Of course, as just a jumble of text, the information isn't very useful. Instead, we want to take the raw XML and turn it into HTML. Now, you might think that this is a task for XSL Transformations. You'd be right. But we're not going to perform the transformation on the server. Instead, we're going to perform the transformation right in the browser.

Here's how the process is going to work:

First, load the stylesheet when the browser originally loads the page.
Drill down to the feed level.
Download the feed.
Create a DOM Document out of the feed.
Use the stylesheet to transform the Document.
Display the transformed Document on the page.

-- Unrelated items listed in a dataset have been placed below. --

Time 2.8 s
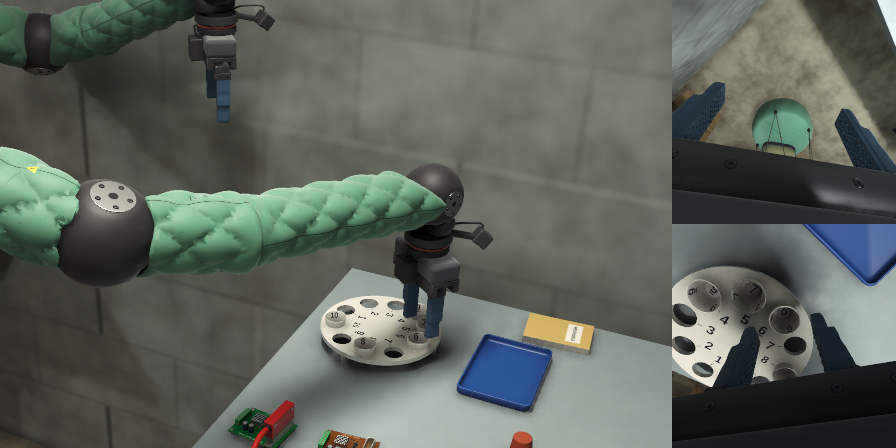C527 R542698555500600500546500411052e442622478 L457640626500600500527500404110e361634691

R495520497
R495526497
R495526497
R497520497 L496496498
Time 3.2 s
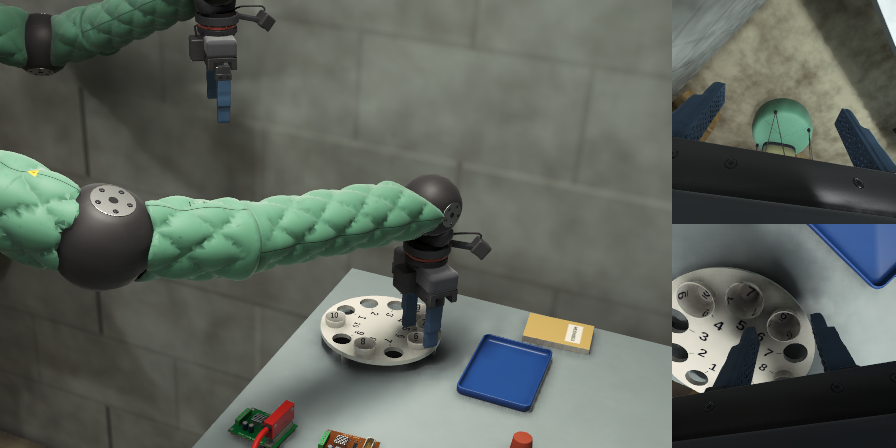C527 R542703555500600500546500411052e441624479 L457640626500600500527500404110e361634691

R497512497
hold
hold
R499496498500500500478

Let me start by admitting that I'm going to cheat here, just a little. There are something like eight different RSS and RSS-like feed formats out there in the wild, and I could spend a large amount of time talking about the specifics of the actual XSLT stylesheet, but that's not what this entry is about. It's about performing a transformation -- any transformation -- in the browser. So instead, we'll create a simple HTML document using a simple stylesheet that pulls only the most basic of information from the most common of formats. (We'll leave the creation of a more comprehensive solution to as an exercise for the reader.)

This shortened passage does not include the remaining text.